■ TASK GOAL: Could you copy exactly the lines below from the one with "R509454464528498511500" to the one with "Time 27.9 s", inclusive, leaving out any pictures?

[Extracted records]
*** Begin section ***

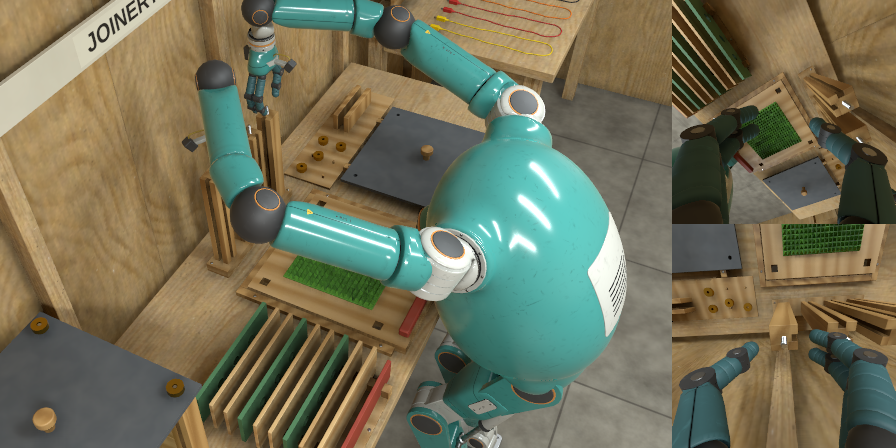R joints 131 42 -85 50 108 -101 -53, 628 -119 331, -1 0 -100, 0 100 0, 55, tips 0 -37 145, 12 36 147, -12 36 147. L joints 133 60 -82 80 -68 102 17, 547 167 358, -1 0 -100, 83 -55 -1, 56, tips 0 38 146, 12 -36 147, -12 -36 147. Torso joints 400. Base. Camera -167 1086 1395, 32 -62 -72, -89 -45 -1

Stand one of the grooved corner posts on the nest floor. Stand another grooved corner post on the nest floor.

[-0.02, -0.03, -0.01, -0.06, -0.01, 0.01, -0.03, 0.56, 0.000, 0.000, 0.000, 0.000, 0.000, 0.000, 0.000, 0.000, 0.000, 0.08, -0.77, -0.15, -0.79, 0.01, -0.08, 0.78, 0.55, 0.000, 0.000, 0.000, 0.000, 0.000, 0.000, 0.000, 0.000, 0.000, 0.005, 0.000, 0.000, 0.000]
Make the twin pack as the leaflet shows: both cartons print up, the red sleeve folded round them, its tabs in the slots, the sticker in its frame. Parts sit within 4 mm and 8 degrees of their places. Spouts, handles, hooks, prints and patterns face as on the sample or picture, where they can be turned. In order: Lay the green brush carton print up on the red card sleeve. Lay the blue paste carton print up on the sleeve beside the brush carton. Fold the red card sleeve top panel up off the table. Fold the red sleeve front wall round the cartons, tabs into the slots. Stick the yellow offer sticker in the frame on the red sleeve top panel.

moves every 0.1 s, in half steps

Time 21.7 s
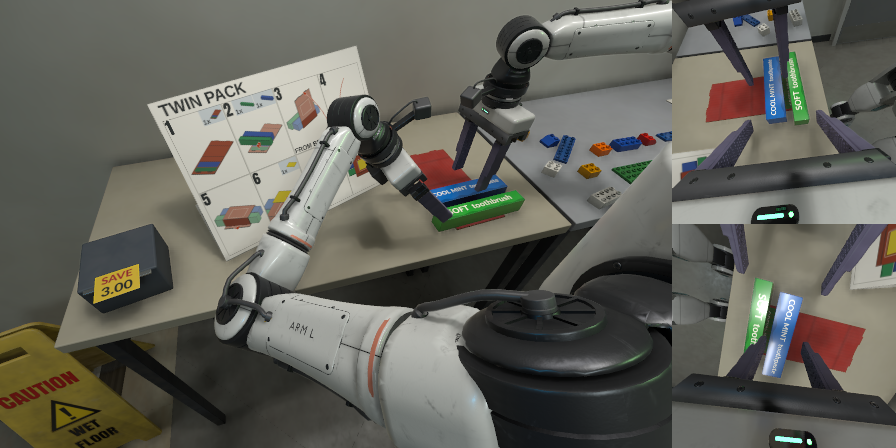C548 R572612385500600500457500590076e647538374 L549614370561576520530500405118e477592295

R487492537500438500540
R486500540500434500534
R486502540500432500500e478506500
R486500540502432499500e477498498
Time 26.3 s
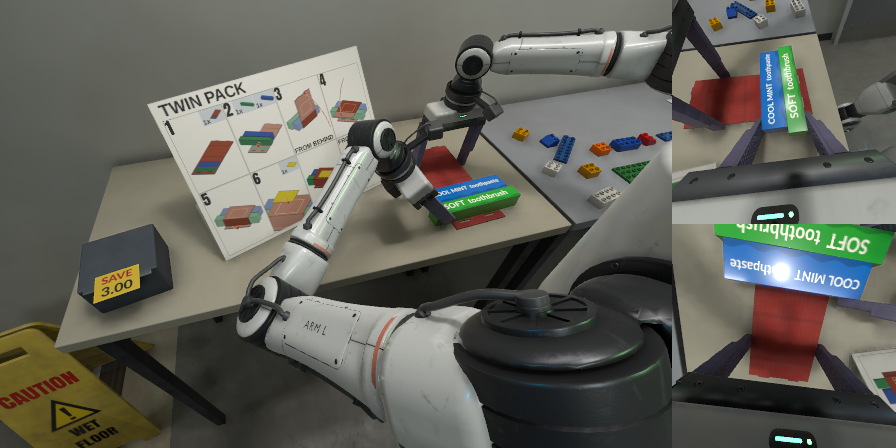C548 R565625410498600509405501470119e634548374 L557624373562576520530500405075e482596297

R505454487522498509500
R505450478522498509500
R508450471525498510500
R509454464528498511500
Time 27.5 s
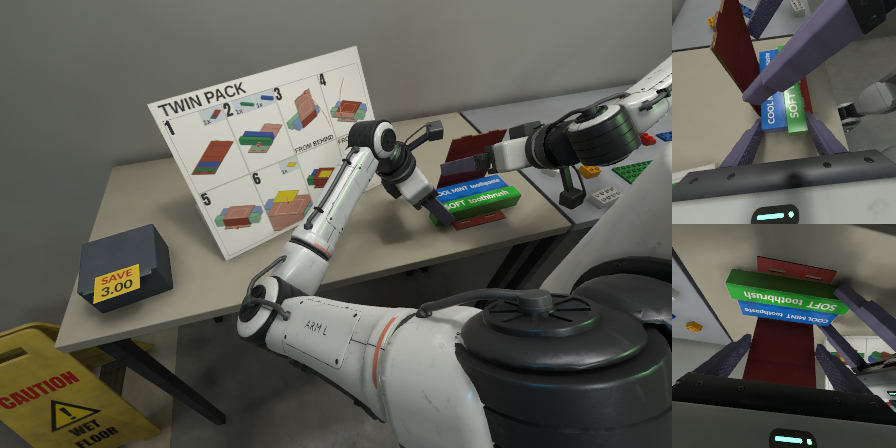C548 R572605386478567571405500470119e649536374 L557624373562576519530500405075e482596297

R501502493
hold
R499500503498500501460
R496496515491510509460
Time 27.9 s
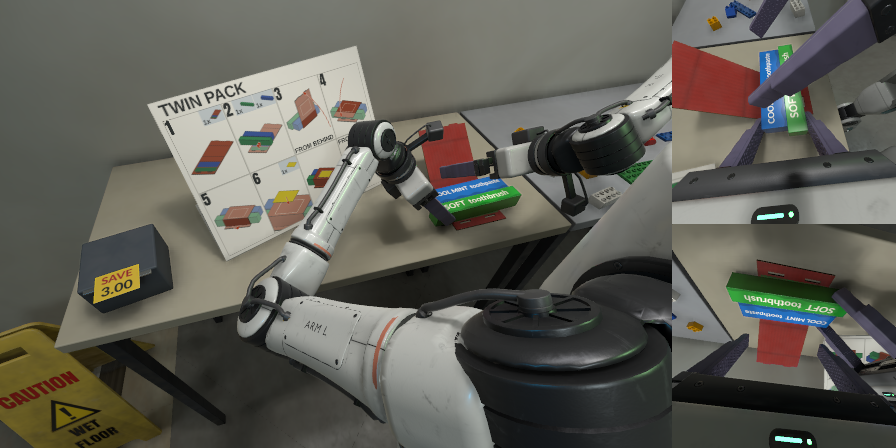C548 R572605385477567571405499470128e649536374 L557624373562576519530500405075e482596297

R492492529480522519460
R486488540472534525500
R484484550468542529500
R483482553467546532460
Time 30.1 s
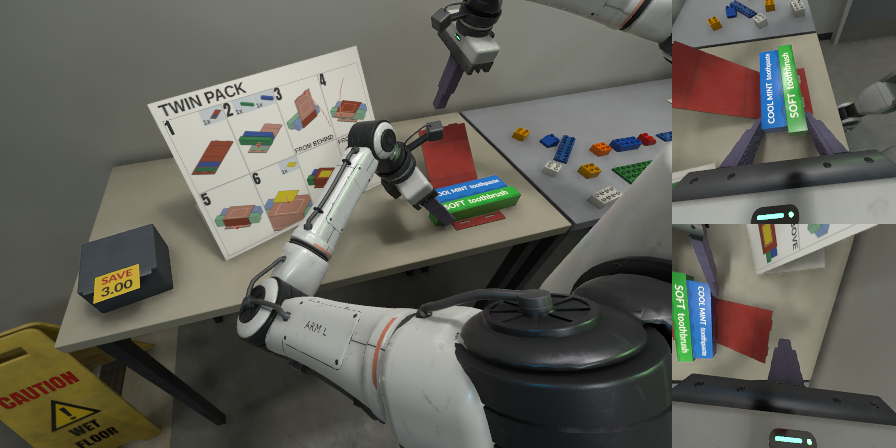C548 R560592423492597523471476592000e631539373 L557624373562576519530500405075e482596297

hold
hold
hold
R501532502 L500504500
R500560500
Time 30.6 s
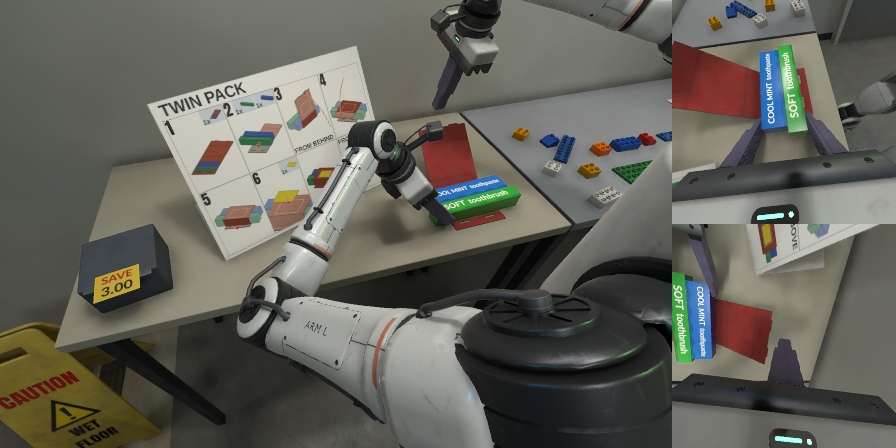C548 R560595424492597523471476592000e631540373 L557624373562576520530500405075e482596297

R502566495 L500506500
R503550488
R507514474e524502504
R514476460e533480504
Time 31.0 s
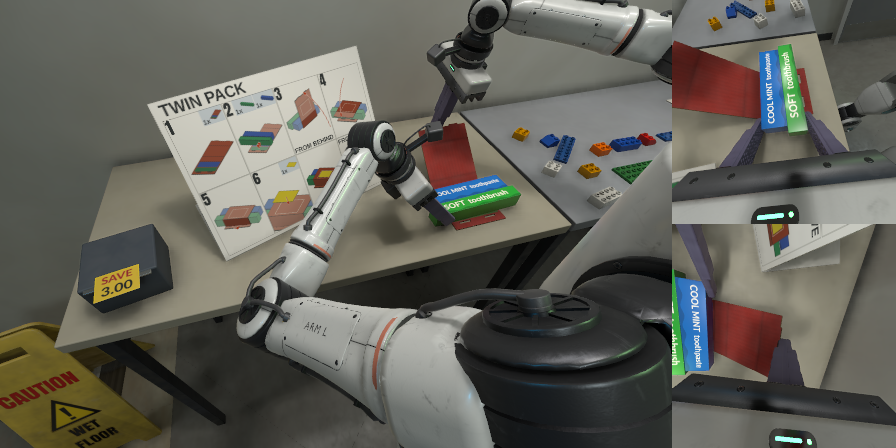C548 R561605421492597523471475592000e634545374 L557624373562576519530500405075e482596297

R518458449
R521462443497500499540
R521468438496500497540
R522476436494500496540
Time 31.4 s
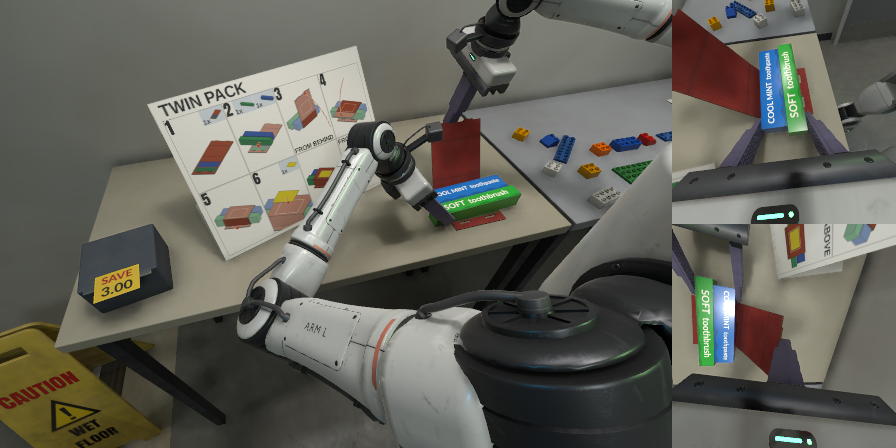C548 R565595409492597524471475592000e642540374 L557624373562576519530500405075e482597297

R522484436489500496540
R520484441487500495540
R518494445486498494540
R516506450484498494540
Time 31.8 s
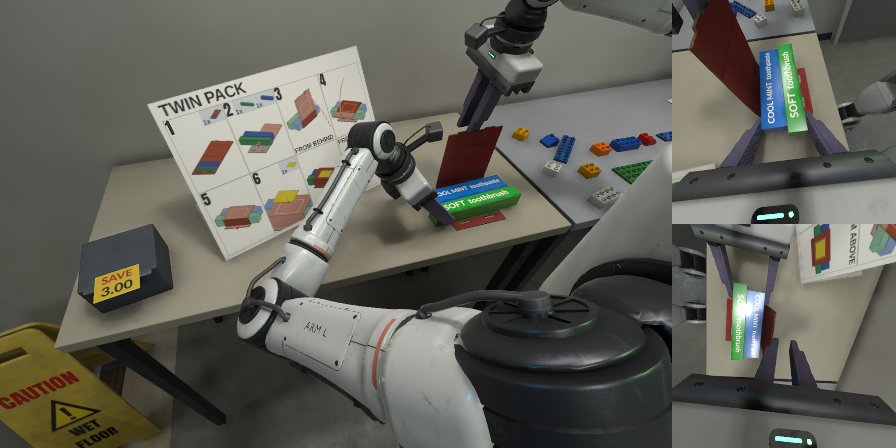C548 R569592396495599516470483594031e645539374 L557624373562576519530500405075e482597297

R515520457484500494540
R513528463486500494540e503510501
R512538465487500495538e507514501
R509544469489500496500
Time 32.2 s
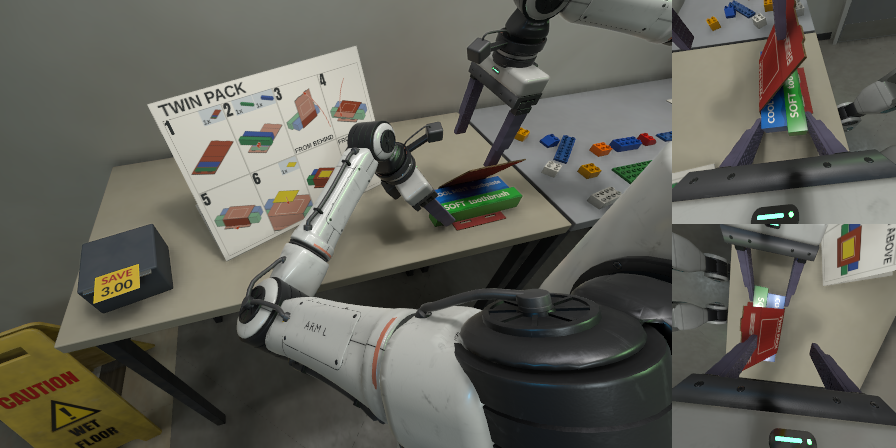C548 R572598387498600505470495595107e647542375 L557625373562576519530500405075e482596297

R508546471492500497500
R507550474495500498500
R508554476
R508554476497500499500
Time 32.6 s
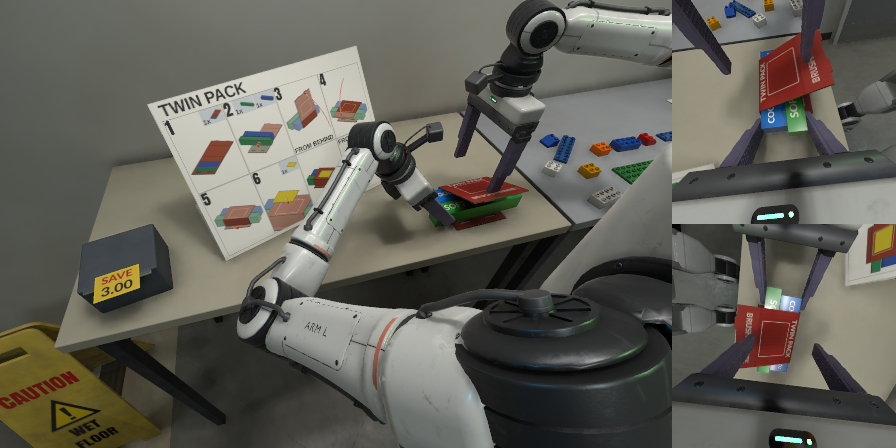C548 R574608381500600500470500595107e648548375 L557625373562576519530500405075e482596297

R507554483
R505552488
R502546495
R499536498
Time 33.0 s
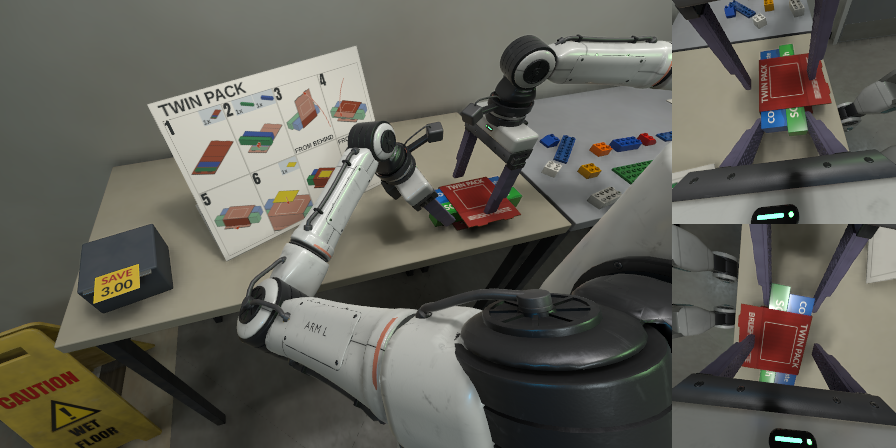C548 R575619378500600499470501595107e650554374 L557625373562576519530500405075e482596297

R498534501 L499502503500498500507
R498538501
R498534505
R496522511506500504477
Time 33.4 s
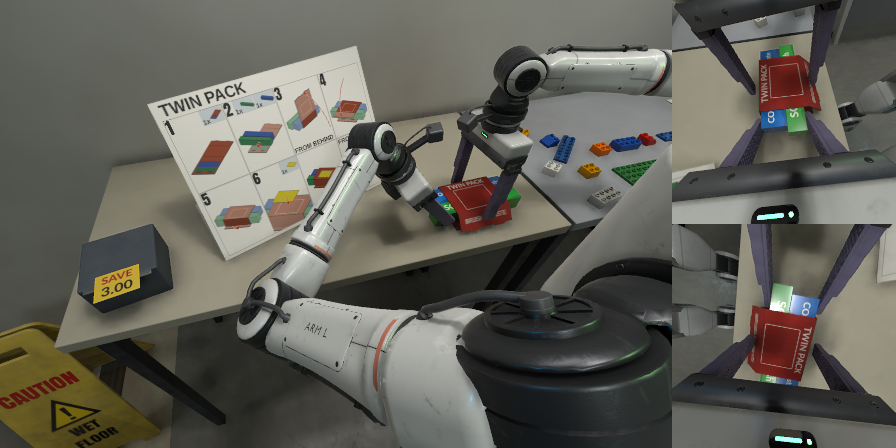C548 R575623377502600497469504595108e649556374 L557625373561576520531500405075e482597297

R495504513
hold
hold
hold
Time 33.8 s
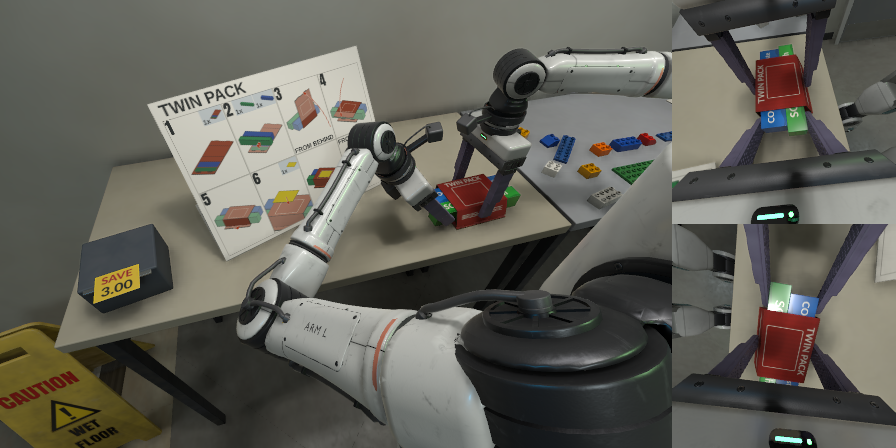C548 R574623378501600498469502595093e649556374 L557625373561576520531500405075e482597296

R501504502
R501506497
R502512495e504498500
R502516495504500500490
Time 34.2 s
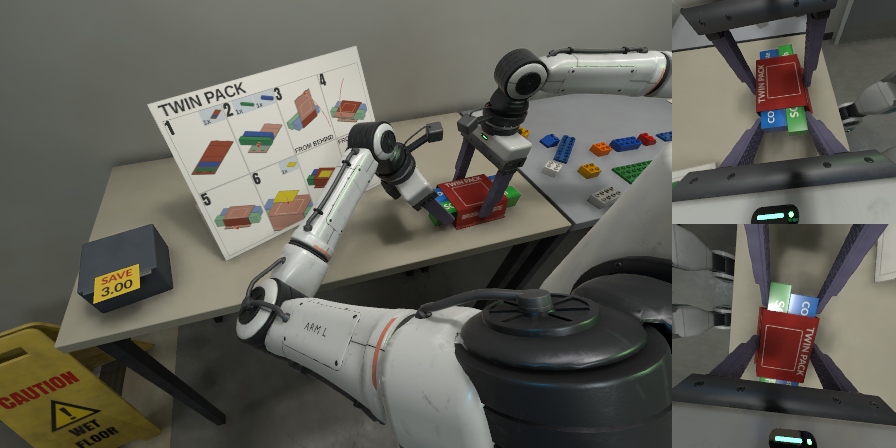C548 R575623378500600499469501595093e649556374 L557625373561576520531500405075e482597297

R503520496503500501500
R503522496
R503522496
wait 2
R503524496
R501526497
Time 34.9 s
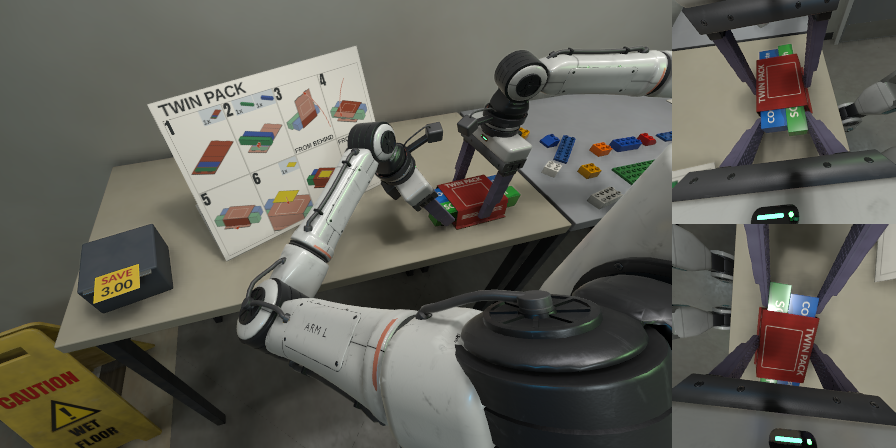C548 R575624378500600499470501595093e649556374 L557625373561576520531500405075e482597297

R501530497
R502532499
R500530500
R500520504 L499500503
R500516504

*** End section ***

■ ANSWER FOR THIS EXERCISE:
R509454464528498511500
Time 27.5 s
C548 R572605386478567571405500470119e649536374 L557624373562576519530500405075e482596297

R501502493
hold
R499500503498500501460
R496496515491510509460
Time 27.9 s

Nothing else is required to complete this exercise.